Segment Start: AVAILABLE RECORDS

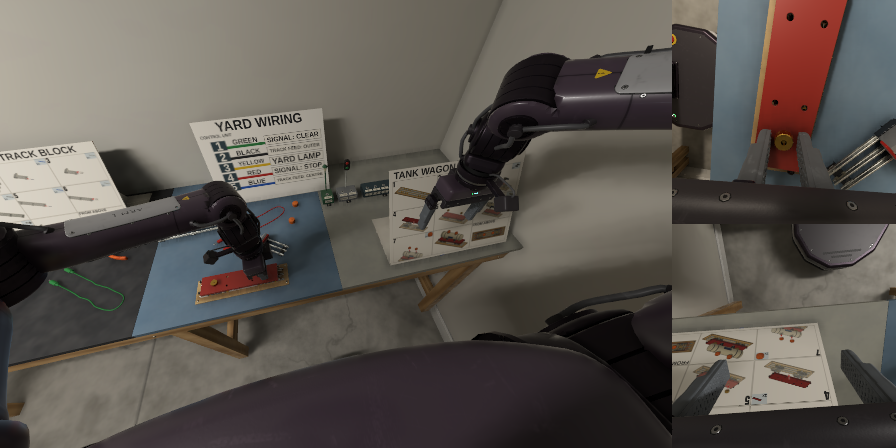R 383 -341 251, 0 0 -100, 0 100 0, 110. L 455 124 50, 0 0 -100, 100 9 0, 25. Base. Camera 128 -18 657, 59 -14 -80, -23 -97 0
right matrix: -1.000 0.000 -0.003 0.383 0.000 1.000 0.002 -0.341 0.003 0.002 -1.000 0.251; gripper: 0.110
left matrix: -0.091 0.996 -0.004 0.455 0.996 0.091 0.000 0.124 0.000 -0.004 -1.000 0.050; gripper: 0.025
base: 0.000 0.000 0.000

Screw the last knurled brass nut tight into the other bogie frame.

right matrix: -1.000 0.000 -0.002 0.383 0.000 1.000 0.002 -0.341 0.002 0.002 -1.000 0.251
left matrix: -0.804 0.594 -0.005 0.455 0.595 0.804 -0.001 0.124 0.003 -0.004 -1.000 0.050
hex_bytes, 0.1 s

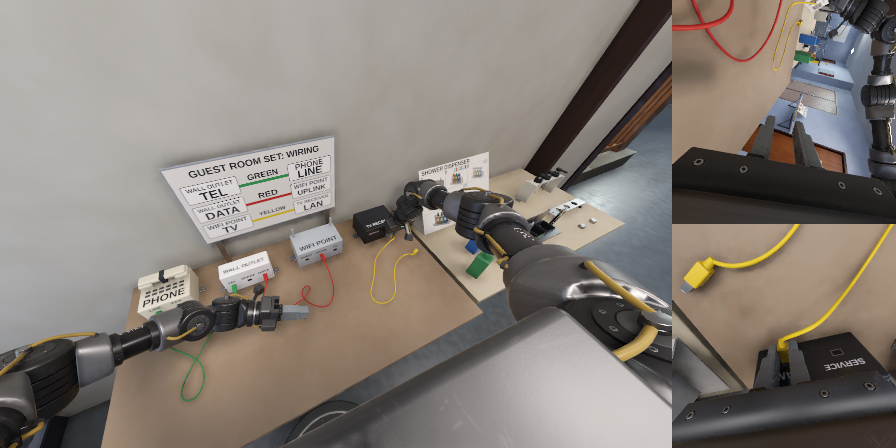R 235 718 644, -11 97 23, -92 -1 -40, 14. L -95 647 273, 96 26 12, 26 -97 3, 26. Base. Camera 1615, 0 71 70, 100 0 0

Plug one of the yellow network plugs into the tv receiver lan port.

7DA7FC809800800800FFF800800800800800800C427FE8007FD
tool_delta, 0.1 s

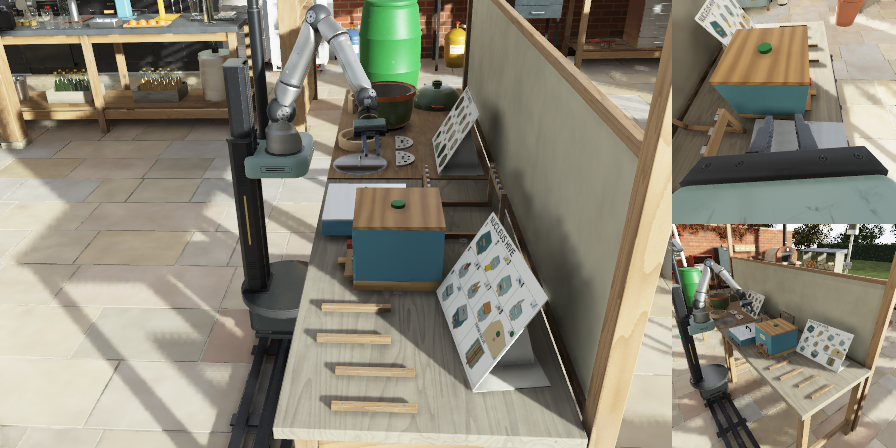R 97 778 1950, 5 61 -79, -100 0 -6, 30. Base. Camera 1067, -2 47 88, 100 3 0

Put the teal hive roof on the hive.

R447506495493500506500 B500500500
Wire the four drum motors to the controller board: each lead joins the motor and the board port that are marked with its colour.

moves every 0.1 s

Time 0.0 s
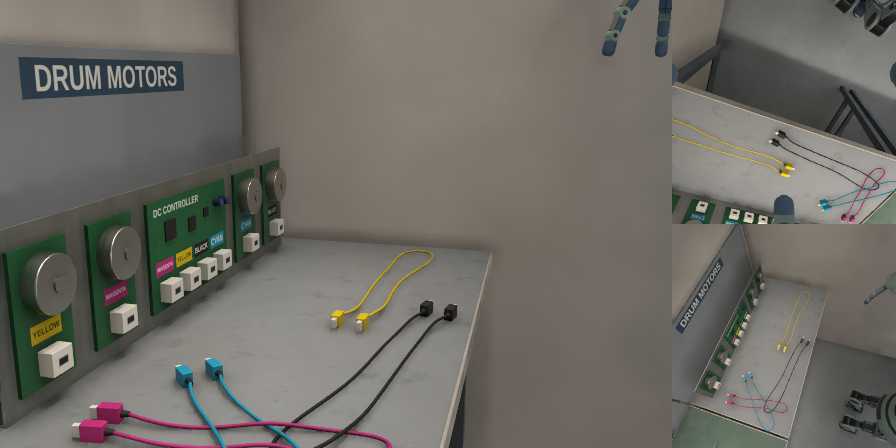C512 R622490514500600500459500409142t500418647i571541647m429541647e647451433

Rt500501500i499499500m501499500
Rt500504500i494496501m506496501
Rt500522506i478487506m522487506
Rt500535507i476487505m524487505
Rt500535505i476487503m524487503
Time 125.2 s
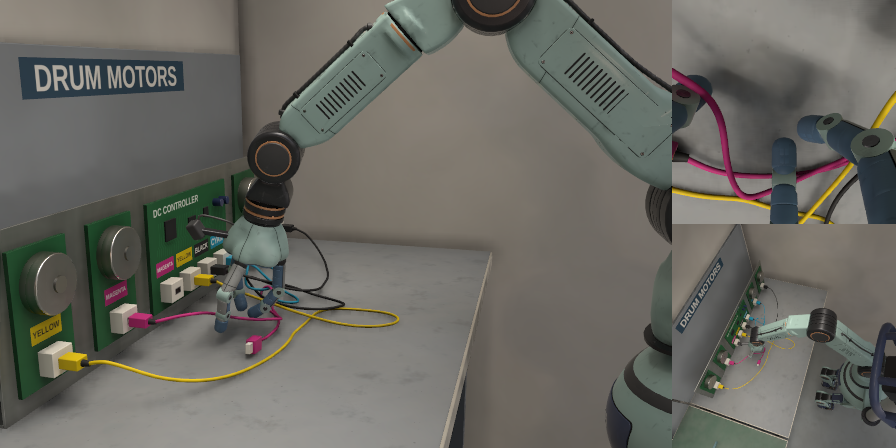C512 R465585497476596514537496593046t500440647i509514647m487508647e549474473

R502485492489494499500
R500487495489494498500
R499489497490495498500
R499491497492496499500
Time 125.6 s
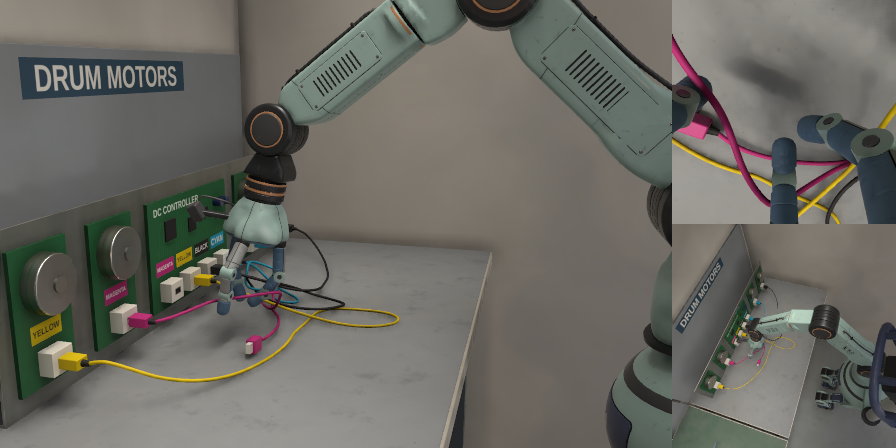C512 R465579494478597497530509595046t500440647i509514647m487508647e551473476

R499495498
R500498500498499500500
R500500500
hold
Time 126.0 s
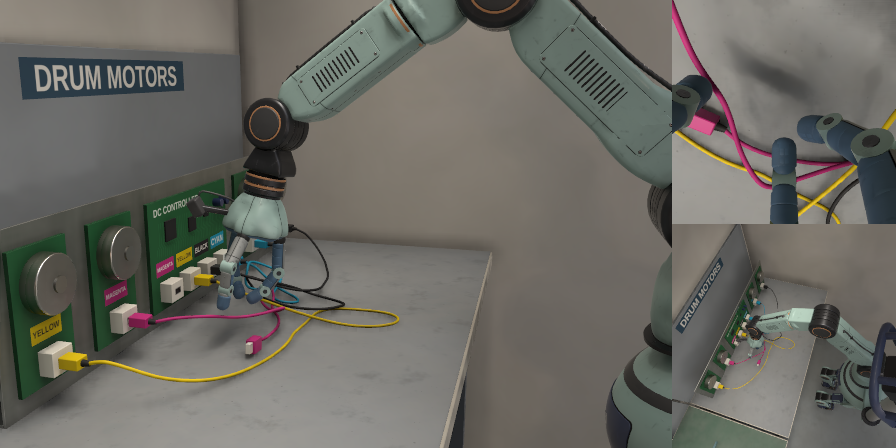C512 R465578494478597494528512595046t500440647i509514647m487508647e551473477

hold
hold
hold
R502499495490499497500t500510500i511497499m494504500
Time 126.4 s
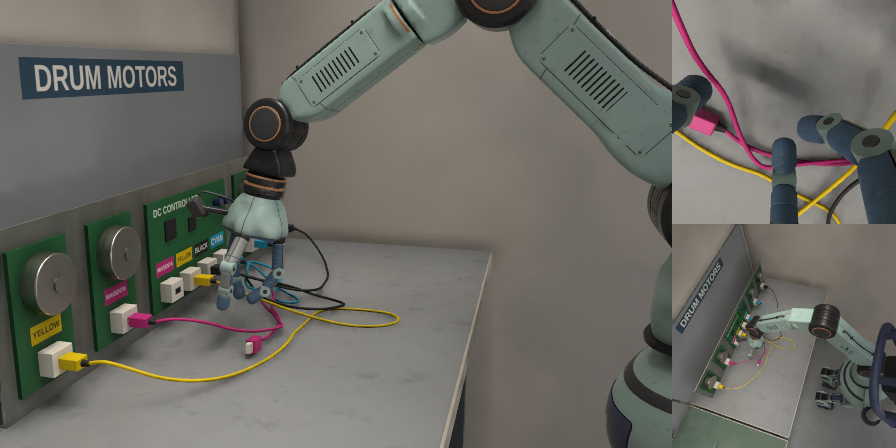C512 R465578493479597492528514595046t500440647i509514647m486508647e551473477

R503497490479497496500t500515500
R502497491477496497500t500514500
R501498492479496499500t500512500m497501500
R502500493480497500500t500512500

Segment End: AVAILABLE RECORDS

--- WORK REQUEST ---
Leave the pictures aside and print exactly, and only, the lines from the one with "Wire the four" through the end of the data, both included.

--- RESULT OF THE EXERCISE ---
Wire the four drum motors to the controller board: each lead joins the motor and the board port that are marked with its colour.

moves every 0.1 s

Time 0.0 s
C512 R622490514500600500459500409142t500418647i571541647m429541647e647451433

Rt500501500i499499500m501499500
Rt500504500i494496501m506496501
Rt500522506i478487506m522487506
Rt500535507i476487505m524487505
Rt500535505i476487503m524487503
Time 125.2 s
C512 R465585497476596514537496593046t500440647i509514647m487508647e549474473

R502485492489494499500
R500487495489494498500
R499489497490495498500
R499491497492496499500
Time 125.6 s
C512 R465579494478597497530509595046t500440647i509514647m487508647e551473476

R499495498
R500498500498499500500
R500500500
hold
Time 126.0 s
C512 R465578494478597494528512595046t500440647i509514647m487508647e551473477

hold
hold
hold
R502499495490499497500t500510500i511497499m494504500
Time 126.4 s
C512 R465578493479597492528514595046t500440647i509514647m486508647e551473477

R503497490479497496500t500515500
R502497491477496497500t500514500
R501498492479496499500t500512500m497501500
R502500493480497500500t500512500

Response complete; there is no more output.